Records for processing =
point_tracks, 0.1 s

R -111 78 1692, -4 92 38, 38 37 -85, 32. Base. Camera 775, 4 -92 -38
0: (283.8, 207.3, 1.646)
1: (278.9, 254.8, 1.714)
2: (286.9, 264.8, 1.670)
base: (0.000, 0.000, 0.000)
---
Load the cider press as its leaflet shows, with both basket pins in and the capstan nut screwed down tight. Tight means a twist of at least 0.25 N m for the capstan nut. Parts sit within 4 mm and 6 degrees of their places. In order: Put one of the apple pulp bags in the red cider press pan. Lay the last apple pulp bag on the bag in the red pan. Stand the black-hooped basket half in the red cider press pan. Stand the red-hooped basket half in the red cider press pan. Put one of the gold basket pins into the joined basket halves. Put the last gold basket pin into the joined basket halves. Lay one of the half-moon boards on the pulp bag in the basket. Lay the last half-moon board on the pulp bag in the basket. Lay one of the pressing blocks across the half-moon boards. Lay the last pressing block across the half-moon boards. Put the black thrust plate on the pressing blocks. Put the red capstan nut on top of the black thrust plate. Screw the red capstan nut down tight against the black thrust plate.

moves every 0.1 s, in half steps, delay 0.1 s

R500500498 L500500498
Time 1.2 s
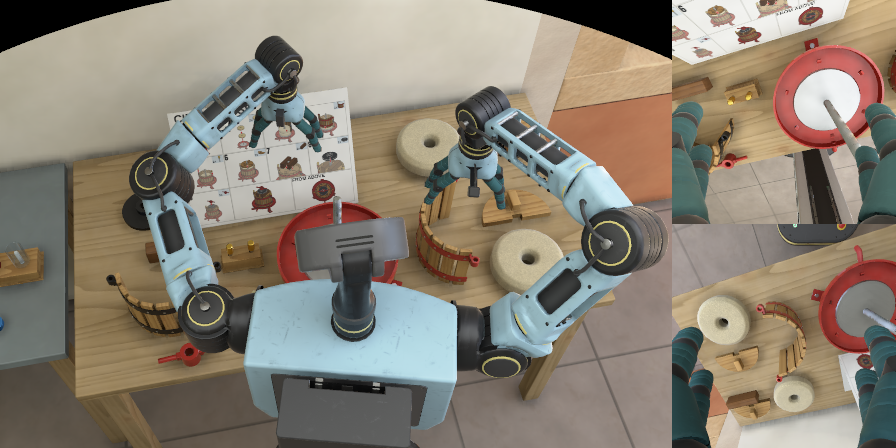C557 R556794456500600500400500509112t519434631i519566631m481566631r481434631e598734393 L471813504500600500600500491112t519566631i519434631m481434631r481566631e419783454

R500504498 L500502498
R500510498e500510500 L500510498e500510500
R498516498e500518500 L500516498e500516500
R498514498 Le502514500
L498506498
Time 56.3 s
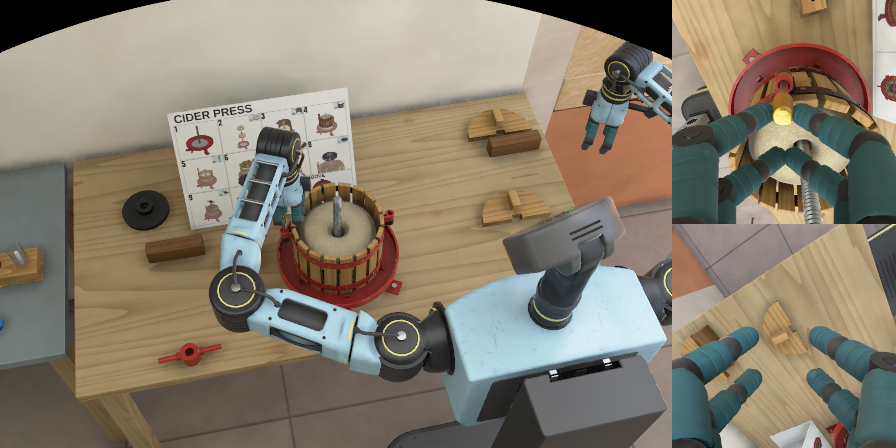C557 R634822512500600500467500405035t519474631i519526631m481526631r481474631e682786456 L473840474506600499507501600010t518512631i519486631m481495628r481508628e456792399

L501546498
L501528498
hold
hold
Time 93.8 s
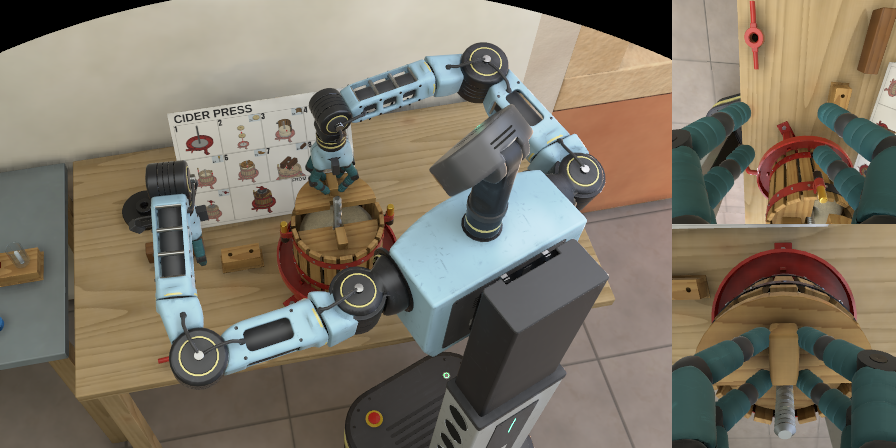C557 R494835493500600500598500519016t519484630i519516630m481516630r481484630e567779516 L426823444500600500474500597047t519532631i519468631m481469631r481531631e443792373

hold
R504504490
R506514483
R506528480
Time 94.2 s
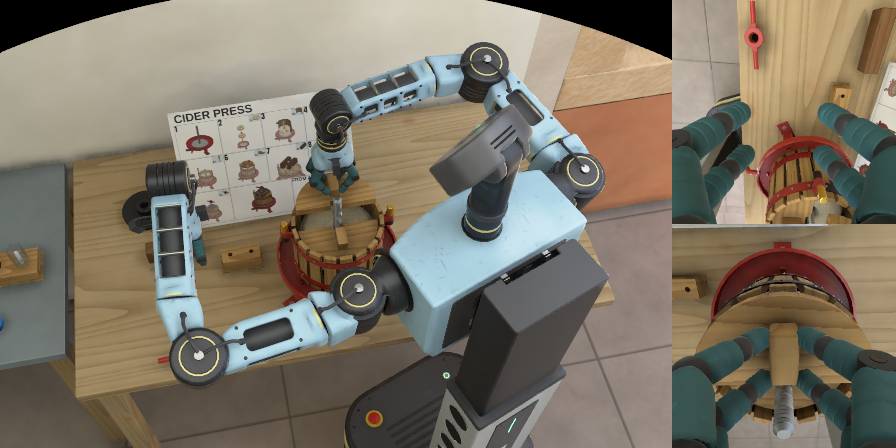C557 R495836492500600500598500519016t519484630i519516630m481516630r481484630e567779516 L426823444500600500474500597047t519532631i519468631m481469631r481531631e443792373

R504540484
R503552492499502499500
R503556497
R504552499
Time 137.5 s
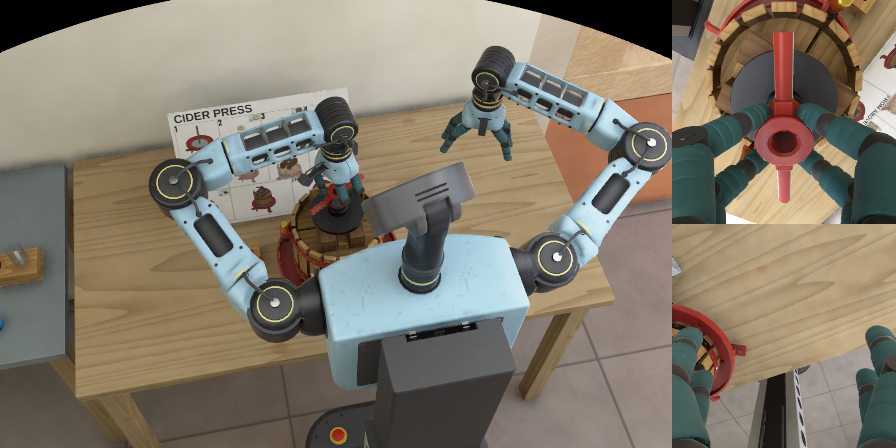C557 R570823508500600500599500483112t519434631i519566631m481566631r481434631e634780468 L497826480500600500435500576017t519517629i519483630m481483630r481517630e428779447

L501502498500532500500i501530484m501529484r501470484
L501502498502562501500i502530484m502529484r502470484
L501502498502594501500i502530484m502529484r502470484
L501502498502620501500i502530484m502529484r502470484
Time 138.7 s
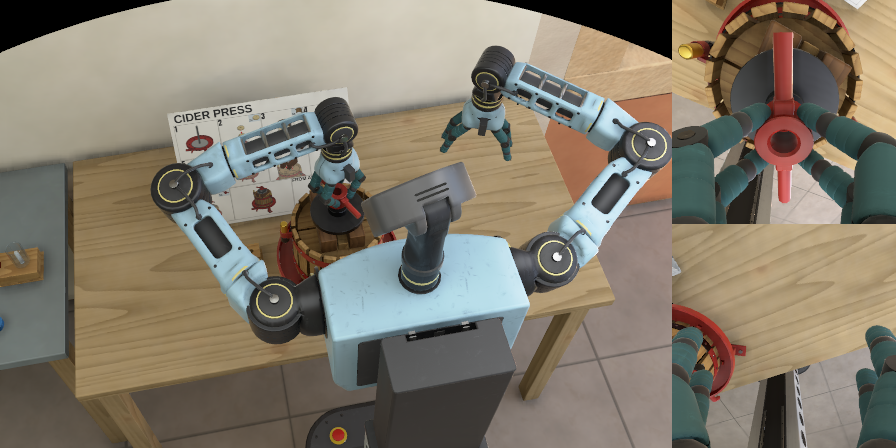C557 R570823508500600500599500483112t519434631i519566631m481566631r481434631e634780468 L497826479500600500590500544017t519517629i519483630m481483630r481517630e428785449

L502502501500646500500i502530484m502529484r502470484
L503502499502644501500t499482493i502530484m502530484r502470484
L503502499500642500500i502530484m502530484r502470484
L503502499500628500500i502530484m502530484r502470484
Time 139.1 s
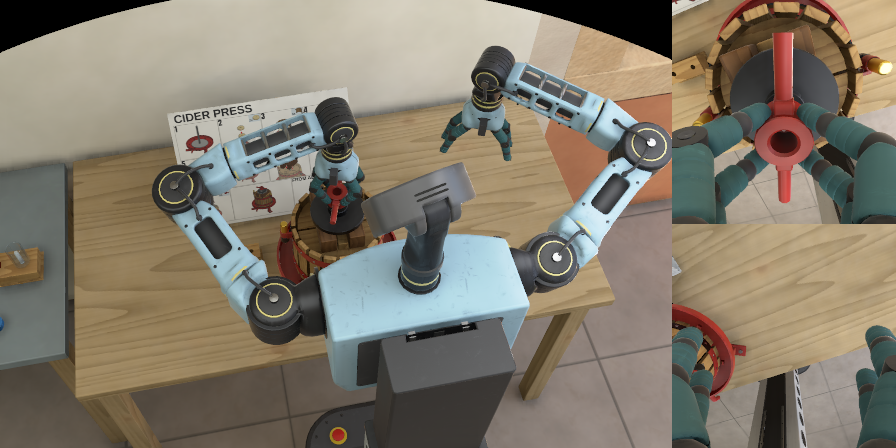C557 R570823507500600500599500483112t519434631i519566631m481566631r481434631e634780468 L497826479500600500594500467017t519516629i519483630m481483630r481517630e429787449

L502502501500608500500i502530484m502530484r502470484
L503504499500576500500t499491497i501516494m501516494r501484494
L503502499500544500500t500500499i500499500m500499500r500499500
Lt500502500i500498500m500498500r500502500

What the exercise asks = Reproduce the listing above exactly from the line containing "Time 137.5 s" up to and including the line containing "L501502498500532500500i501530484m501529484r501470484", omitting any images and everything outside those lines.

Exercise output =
Time 137.5 s
C557 R570823508500600500599500483112t519434631i519566631m481566631r481434631e634780468 L497826480500600500435500576017t519517629i519483630m481483630r481517630e428779447

L501502498500532500500i501530484m501529484r501470484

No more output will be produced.